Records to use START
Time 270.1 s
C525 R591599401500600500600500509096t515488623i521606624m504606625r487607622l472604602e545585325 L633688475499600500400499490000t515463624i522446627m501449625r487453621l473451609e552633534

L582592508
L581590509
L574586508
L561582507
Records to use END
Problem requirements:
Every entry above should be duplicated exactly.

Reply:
Time 270.1 s
C525 R591599401500600500600500509096t515488623i521606624m504606625r487607622l472604602e545585325 L633688475499600500400499490000t515463624i522446627m501449625r487453621l473451609e552633534

L582592508
L581590509
L574586508
L561582507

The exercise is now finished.